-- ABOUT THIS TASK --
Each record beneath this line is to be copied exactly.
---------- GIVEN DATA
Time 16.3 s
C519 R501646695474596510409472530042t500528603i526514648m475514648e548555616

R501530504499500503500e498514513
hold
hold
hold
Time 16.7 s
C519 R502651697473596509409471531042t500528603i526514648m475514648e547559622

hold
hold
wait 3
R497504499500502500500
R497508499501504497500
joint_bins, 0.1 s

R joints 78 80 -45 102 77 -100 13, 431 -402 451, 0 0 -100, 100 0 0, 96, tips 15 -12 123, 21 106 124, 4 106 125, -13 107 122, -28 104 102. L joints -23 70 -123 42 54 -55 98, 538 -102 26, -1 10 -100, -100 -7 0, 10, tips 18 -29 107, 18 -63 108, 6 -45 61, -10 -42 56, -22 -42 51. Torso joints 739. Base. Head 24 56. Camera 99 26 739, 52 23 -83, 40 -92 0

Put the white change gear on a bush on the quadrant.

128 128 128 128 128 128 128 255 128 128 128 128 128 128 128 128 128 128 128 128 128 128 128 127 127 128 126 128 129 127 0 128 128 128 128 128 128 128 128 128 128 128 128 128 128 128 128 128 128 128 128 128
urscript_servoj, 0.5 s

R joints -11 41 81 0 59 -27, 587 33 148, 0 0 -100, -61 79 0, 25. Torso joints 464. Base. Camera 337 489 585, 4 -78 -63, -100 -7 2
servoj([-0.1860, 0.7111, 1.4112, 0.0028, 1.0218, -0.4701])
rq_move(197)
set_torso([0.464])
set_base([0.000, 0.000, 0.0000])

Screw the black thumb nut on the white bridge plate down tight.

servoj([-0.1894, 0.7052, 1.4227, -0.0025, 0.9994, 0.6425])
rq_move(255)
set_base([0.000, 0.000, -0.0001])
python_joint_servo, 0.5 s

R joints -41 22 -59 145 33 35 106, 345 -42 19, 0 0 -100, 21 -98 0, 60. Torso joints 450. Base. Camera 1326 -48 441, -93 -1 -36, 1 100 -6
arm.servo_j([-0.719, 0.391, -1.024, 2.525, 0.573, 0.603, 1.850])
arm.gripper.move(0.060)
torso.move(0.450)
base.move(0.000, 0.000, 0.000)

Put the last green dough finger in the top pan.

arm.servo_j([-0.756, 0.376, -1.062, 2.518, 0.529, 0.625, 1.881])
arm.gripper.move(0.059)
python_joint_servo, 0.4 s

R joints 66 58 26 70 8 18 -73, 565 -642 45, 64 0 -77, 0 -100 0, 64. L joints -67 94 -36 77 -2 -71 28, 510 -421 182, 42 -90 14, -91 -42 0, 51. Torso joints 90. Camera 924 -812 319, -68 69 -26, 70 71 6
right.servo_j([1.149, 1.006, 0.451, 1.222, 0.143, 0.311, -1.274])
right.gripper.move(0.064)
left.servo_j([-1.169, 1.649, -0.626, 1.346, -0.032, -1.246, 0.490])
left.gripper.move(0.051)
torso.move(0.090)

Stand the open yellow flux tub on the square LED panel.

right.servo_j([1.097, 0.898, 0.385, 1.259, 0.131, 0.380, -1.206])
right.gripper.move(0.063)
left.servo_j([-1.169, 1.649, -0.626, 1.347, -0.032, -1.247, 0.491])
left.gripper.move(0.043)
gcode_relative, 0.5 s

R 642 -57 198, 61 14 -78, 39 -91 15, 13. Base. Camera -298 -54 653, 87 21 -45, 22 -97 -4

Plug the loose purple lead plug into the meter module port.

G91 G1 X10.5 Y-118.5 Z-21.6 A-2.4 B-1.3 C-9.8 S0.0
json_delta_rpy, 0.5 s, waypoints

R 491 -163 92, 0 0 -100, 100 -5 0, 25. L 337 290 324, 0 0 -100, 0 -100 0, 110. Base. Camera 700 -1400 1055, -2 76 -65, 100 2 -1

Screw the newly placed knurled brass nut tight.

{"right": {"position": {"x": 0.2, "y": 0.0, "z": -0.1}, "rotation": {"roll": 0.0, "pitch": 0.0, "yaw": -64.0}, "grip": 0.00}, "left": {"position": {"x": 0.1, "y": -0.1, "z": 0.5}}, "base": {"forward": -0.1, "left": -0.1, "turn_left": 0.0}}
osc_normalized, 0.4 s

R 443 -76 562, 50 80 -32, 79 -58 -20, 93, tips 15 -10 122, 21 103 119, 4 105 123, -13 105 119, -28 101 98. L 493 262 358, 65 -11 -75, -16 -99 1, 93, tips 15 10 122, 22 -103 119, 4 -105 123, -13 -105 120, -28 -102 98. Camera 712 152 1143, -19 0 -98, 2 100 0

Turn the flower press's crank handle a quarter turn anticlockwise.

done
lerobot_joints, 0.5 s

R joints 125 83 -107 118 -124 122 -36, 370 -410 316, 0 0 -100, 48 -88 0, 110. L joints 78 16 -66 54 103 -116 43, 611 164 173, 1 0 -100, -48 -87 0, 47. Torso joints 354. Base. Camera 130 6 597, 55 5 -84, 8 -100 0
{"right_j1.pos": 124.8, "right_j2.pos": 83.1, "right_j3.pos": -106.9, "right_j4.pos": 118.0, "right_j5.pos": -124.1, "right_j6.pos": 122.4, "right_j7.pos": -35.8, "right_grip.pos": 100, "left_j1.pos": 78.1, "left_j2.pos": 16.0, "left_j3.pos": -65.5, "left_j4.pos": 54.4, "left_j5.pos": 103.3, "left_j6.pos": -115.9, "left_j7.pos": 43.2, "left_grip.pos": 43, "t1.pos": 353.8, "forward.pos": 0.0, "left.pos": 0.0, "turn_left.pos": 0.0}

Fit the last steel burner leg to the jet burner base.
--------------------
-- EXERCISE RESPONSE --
Time 16.3 s
C519 R501646695474596510409472530042t500528603i526514648m475514648e548555616

R501530504499500503500e498514513
hold
hold
hold
Time 16.7 s
C519 R502651697473596509409471531042t500528603i526514648m475514648e547559622

hold
hold
wait 3
R497504499500502500500
R497508499501504497500
joint_bins, 0.1 s

R joints 78 80 -45 102 77 -100 13, 431 -402 451, 0 0 -100, 100 0 0, 96, tips 15 -12 123, 21 106 124, 4 106 125, -13 107 122, -28 104 102. L joints -23 70 -123 42 54 -55 98, 538 -102 26, -1 10 -100, -100 -7 0, 10, tips 18 -29 107, 18 -63 108, 6 -45 61, -10 -42 56, -22 -42 51. Torso joints 739. Base. Head 24 56. Camera 99 26 739, 52 23 -83, 40 -92 0

Put the white change gear on a bush on the quadrant.

128 128 128 128 128 128 128 255 128 128 128 128 128 128 128 128 128 128 128 128 128 128 128 127 127 128 126 128 129 127 0 128 128 128 128 128 128 128 128 128 128 128 128 128 128 128 128 128 128 128 128 128
urscript_servoj, 0.5 s

R joints -11 41 81 0 59 -27, 587 33 148, 0 0 -100, -61 79 0, 25. Torso joints 464. Base. Camera 337 489 585, 4 -78 -63, -100 -7 2
servoj([-0.1860, 0.7111, 1.4112, 0.0028, 1.0218, -0.4701])
rq_move(197)
set_torso([0.464])
set_base([0.000, 0.000, 0.0000])

Screw the black thumb nut on the white bridge plate down tight.

servoj([-0.1894, 0.7052, 1.4227, -0.0025, 0.9994, 0.6425])
rq_move(255)
set_base([0.000, 0.000, -0.0001])
python_joint_servo, 0.5 s

R joints -41 22 -59 145 33 35 106, 345 -42 19, 0 0 -100, 21 -98 0, 60. Torso joints 450. Base. Camera 1326 -48 441, -93 -1 -36, 1 100 -6
arm.servo_j([-0.719, 0.391, -1.024, 2.525, 0.573, 0.603, 1.850])
arm.gripper.move(0.060)
torso.move(0.450)
base.move(0.000, 0.000, 0.000)

Put the last green dough finger in the top pan.

arm.servo_j([-0.756, 0.376, -1.062, 2.518, 0.529, 0.625, 1.881])
arm.gripper.move(0.059)
python_joint_servo, 0.4 s

R joints 66 58 26 70 8 18 -73, 565 -642 45, 64 0 -77, 0 -100 0, 64. L joints -67 94 -36 77 -2 -71 28, 510 -421 182, 42 -90 14, -91 -42 0, 51. Torso joints 90. Camera 924 -812 319, -68 69 -26, 70 71 6
right.servo_j([1.149, 1.006, 0.451, 1.222, 0.143, 0.311, -1.274])
right.gripper.move(0.064)
left.servo_j([-1.169, 1.649, -0.626, 1.346, -0.032, -1.246, 0.490])
left.gripper.move(0.051)
torso.move(0.090)

Stand the open yellow flux tub on the square LED panel.

right.servo_j([1.097, 0.898, 0.385, 1.259, 0.131, 0.380, -1.206])
right.gripper.move(0.063)
left.servo_j([-1.169, 1.649, -0.626, 1.347, -0.032, -1.247, 0.491])
left.gripper.move(0.043)
gcode_relative, 0.5 s

R 642 -57 198, 61 14 -78, 39 -91 15, 13. Base. Camera -298 -54 653, 87 21 -45, 22 -97 -4

Plug the loose purple lead plug into the meter module port.

G91 G1 X10.5 Y-118.5 Z-21.6 A-2.4 B-1.3 C-9.8 S0.0
json_delta_rpy, 0.5 s, waypoints

R 491 -163 92, 0 0 -100, 100 -5 0, 25. L 337 290 324, 0 0 -100, 0 -100 0, 110. Base. Camera 700 -1400 1055, -2 76 -65, 100 2 -1

Screw the newly placed knurled brass nut tight.

{"right": {"position": {"x": 0.2, "y": 0.0, "z": -0.1}, "rotation": {"roll": 0.0, "pitch": 0.0, "yaw": -64.0}, "grip": 0.00}, "left": {"position": {"x": 0.1, "y": -0.1, "z": 0.5}}, "base": {"forward": -0.1, "left": -0.1, "turn_left": 0.0}}
osc_normalized, 0.4 s

R 443 -76 562, 50 80 -32, 79 -58 -20, 93, tips 15 -10 122, 21 103 119, 4 105 123, -13 105 119, -28 101 98. L 493 262 358, 65 -11 -75, -16 -99 1, 93, tips 15 10 122, 22 -103 119, 4 -105 123, -13 -105 120, -28 -102 98. Camera 712 152 1143, -19 0 -98, 2 100 0

Turn the flower press's crank handle a quarter turn anticlockwise.

done
lerobot_joints, 0.5 s

R joints 125 83 -107 118 -124 122 -36, 370 -410 316, 0 0 -100, 48 -88 0, 110. L joints 78 16 -66 54 103 -116 43, 611 164 173, 1 0 -100, -48 -87 0, 47. Torso joints 354. Base. Camera 130 6 597, 55 5 -84, 8 -100 0
{"right_j1.pos": 124.8, "right_j2.pos": 83.1, "right_j3.pos": -106.9, "right_j4.pos": 118.0, "right_j5.pos": -124.1, "right_j6.pos": 122.4, "right_j7.pos": -35.8, "right_grip.pos": 100, "left_j1.pos": 78.1, "left_j2.pos": 16.0, "left_j3.pos": -65.5, "left_j4.pos": 54.4, "left_j5.pos": 103.3, "left_j6.pos": -115.9, "left_j7.pos": 43.2, "left_grip.pos": 43, "t1.pos": 353.8, "forward.pos": 0.0, "left.pos": 0.0, "turn_left.pos": 0.0}

Fit the last steel burner leg to the jet burner base.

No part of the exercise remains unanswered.